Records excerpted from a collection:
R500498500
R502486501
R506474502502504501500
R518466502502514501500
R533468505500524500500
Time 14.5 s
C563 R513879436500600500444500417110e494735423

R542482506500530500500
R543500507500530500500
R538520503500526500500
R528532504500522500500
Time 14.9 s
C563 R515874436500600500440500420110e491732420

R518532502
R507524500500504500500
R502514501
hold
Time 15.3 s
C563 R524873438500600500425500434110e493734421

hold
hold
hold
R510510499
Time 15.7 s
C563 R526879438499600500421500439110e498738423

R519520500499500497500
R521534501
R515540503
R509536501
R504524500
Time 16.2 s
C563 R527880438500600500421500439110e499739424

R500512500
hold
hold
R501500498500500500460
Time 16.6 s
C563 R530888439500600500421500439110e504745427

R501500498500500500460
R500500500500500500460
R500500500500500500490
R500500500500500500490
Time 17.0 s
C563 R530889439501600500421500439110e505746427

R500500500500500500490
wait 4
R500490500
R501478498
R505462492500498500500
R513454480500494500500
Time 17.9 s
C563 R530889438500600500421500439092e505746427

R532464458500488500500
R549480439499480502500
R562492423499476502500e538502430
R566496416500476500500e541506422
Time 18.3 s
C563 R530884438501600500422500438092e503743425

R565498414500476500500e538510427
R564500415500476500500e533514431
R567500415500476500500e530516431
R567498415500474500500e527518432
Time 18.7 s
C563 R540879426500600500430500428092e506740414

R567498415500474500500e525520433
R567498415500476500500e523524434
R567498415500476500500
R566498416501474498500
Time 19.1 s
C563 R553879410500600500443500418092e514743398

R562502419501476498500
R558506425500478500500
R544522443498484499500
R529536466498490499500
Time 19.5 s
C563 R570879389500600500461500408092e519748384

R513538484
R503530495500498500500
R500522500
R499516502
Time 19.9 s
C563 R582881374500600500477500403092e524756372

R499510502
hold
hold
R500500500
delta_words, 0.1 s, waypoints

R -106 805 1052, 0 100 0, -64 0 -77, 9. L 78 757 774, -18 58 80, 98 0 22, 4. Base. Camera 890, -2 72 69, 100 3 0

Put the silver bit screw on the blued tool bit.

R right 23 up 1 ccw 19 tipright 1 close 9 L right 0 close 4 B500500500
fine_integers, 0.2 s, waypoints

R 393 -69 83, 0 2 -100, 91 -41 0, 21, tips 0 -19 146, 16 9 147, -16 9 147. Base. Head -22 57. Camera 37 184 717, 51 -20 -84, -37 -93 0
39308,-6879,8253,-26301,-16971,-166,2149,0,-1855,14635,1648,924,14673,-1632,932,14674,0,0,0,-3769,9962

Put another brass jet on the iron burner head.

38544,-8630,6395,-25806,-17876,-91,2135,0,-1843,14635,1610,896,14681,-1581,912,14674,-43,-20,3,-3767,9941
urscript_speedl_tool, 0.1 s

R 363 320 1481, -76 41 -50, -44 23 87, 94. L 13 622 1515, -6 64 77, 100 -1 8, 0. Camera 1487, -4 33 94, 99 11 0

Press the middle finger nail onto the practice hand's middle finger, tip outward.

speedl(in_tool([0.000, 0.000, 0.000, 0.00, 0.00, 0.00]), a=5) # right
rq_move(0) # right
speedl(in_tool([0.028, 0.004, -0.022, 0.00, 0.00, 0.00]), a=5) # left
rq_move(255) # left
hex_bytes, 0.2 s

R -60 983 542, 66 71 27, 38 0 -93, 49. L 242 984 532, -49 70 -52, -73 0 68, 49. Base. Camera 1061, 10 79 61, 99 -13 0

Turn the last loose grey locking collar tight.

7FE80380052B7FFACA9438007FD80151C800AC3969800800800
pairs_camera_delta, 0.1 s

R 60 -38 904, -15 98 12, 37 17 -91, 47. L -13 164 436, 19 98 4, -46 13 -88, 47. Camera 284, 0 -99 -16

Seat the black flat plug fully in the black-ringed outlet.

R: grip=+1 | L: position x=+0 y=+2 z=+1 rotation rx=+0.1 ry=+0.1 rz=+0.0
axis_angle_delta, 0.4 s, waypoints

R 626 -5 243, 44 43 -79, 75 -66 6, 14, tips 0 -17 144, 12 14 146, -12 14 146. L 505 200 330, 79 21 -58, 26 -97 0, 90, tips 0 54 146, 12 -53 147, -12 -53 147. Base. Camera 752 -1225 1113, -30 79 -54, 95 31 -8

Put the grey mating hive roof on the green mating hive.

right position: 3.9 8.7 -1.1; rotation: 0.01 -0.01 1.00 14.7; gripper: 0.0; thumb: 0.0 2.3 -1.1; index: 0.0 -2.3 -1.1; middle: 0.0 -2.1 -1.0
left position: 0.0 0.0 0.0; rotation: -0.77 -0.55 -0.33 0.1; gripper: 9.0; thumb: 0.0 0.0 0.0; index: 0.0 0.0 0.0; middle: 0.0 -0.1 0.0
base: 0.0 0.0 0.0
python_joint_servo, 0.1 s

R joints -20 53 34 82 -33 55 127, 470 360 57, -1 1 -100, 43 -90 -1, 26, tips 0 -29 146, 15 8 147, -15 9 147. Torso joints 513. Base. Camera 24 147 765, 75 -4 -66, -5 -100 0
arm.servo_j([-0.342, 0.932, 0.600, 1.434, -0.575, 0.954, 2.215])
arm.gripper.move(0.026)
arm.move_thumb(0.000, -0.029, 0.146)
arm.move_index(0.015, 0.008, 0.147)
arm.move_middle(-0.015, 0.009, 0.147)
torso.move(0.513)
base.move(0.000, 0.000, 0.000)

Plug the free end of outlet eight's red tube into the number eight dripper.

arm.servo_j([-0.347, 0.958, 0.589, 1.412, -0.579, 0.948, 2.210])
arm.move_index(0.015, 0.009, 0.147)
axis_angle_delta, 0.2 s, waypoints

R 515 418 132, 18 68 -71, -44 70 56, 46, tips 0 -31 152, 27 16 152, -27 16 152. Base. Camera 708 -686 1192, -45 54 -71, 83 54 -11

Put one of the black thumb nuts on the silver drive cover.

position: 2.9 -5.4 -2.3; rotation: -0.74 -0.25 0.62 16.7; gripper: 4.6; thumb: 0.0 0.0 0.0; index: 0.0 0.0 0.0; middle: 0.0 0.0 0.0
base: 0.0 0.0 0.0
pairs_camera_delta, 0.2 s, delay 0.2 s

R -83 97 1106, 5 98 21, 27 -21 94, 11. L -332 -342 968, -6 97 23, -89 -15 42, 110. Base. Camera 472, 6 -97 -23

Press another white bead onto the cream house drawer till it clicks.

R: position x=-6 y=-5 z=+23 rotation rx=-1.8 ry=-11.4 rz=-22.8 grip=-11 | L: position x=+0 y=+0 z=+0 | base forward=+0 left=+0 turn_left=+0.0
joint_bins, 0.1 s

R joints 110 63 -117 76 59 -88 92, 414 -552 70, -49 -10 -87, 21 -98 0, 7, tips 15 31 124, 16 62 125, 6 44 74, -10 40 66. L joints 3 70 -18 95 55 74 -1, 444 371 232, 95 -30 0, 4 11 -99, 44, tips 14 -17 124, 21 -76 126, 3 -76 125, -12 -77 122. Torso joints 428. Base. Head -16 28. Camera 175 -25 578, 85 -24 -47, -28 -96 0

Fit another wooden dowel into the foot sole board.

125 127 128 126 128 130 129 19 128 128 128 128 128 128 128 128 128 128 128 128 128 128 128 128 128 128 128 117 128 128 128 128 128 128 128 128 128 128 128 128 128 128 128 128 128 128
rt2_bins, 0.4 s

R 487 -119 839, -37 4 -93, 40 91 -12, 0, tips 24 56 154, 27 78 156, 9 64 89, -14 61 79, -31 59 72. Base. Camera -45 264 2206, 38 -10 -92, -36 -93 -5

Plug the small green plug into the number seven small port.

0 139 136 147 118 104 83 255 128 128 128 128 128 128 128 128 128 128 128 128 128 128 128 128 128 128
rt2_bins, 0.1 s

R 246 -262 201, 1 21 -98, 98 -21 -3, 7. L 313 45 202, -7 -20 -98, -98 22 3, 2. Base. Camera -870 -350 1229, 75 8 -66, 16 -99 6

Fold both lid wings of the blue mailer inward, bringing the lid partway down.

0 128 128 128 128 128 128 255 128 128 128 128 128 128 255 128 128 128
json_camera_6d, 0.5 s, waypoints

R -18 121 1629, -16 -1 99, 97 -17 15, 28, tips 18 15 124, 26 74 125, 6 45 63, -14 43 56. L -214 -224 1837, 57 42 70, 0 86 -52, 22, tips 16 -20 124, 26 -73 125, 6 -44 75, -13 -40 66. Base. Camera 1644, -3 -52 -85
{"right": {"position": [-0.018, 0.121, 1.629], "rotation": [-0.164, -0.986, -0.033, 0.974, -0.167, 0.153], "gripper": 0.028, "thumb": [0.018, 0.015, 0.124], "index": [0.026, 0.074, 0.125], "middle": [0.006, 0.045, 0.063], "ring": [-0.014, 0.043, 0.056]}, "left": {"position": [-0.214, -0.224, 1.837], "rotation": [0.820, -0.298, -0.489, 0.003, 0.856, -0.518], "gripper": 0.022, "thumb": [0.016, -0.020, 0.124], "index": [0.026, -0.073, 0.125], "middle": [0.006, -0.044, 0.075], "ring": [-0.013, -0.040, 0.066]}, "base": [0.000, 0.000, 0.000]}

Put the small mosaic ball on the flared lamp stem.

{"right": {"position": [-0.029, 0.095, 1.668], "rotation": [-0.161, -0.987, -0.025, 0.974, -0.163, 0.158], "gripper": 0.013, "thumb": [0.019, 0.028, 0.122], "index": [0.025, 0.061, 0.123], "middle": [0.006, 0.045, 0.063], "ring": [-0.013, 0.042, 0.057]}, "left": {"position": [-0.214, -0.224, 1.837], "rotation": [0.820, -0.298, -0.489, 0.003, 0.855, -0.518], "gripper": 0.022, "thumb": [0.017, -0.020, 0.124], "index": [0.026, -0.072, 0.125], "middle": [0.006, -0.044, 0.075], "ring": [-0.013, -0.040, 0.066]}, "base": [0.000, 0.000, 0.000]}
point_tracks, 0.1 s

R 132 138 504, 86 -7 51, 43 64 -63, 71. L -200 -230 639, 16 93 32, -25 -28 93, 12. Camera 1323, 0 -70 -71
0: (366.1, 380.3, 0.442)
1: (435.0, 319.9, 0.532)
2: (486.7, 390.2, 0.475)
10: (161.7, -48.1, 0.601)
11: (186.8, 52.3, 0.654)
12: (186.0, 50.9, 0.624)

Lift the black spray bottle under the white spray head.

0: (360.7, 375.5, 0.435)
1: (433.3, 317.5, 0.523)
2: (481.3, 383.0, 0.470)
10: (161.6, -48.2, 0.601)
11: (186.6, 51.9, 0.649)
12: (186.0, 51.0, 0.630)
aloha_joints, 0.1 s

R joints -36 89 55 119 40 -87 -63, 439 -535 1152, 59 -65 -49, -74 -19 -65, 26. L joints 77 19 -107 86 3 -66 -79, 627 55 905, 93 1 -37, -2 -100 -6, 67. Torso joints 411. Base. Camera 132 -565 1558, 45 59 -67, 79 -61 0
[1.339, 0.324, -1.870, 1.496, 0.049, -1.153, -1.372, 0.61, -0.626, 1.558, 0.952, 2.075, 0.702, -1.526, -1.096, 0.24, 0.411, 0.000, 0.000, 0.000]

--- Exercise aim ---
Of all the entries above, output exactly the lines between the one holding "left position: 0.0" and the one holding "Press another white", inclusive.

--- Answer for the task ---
left position: 0.0 0.0 0.0; rotation: -0.77 -0.55 -0.33 0.1; gripper: 9.0; thumb: 0.0 0.0 0.0; index: 0.0 0.0 0.0; middle: 0.0 -0.1 0.0
base: 0.0 0.0 0.0
python_joint_servo, 0.1 s

R joints -20 53 34 82 -33 55 127, 470 360 57, -1 1 -100, 43 -90 -1, 26, tips 0 -29 146, 15 8 147, -15 9 147. Torso joints 513. Base. Camera 24 147 765, 75 -4 -66, -5 -100 0
arm.servo_j([-0.342, 0.932, 0.600, 1.434, -0.575, 0.954, 2.215])
arm.gripper.move(0.026)
arm.move_thumb(0.000, -0.029, 0.146)
arm.move_index(0.015, 0.008, 0.147)
arm.move_middle(-0.015, 0.009, 0.147)
torso.move(0.513)
base.move(0.000, 0.000, 0.000)

Plug the free end of outlet eight's red tube into the number eight dripper.

arm.servo_j([-0.347, 0.958, 0.589, 1.412, -0.579, 0.948, 2.210])
arm.move_index(0.015, 0.009, 0.147)
axis_angle_delta, 0.2 s, waypoints

R 515 418 132, 18 68 -71, -44 70 56, 46, tips 0 -31 152, 27 16 152, -27 16 152. Base. Camera 708 -686 1192, -45 54 -71, 83 54 -11

Put one of the black thumb nuts on the silver drive cover.

position: 2.9 -5.4 -2.3; rotation: -0.74 -0.25 0.62 16.7; gripper: 4.6; thumb: 0.0 0.0 0.0; index: 0.0 0.0 0.0; middle: 0.0 0.0 0.0
base: 0.0 0.0 0.0
pairs_camera_delta, 0.2 s, delay 0.2 s

R -83 97 1106, 5 98 21, 27 -21 94, 11. L -332 -342 968, -6 97 23, -89 -15 42, 110. Base. Camera 472, 6 -97 -23

Press another white bead onto the cream house drawer till it clicks.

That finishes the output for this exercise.